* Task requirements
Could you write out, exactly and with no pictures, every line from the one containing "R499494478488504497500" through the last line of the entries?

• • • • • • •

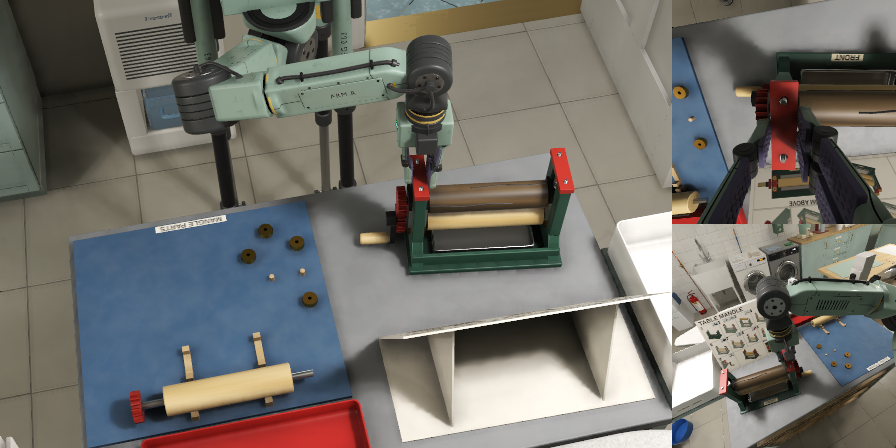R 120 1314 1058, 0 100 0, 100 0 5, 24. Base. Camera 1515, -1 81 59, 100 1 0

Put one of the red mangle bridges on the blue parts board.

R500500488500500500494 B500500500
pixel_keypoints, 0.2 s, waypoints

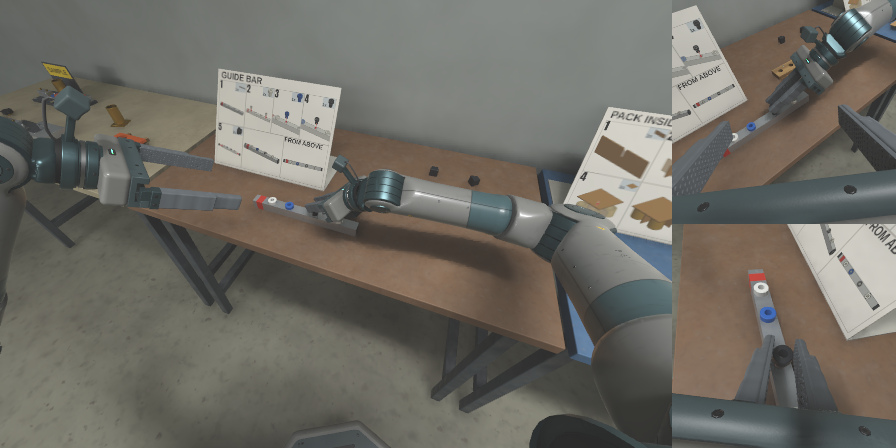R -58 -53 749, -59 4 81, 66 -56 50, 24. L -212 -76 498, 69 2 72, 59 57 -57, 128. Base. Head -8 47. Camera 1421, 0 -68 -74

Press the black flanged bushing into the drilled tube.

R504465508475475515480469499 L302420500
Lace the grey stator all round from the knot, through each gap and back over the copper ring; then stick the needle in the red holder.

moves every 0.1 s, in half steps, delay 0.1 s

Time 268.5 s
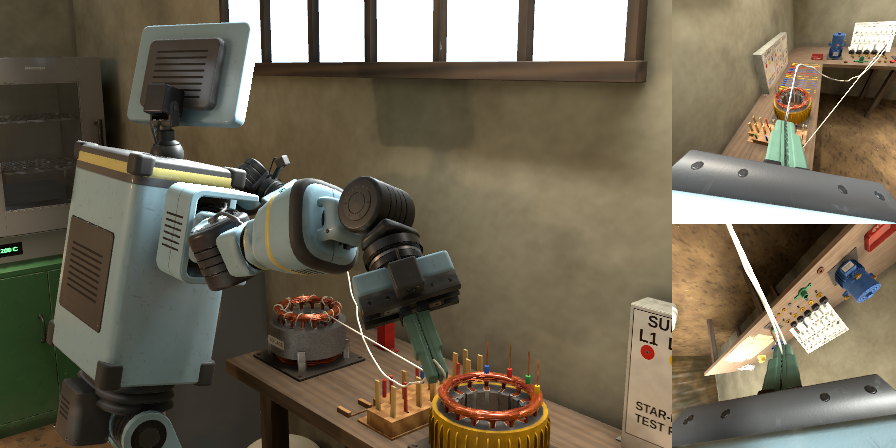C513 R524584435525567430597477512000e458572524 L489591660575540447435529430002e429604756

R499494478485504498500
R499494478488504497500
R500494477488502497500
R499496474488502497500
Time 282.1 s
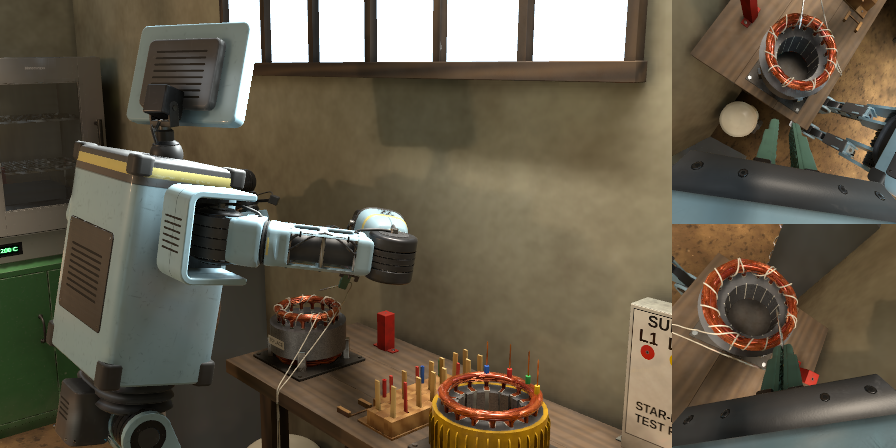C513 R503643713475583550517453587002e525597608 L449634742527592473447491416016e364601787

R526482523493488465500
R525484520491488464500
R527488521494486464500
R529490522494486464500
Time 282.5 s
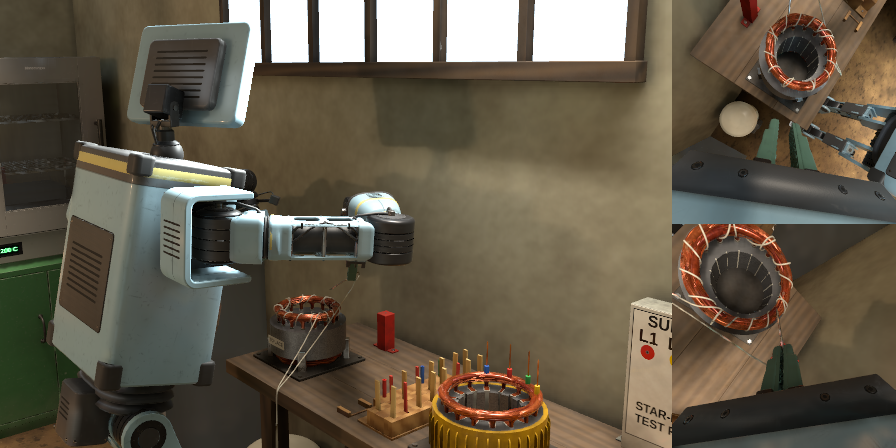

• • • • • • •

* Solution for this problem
R499494478488504497500
R500494477488502497500
R499496474488502497500
Time 282.1 s
C513 R503643713475583550517453587002e525597608 L449634742527592473447491416016e364601787

R526482523493488465500
R525484520491488464500
R527488521494486464500
R529490522494486464500
Time 282.5 s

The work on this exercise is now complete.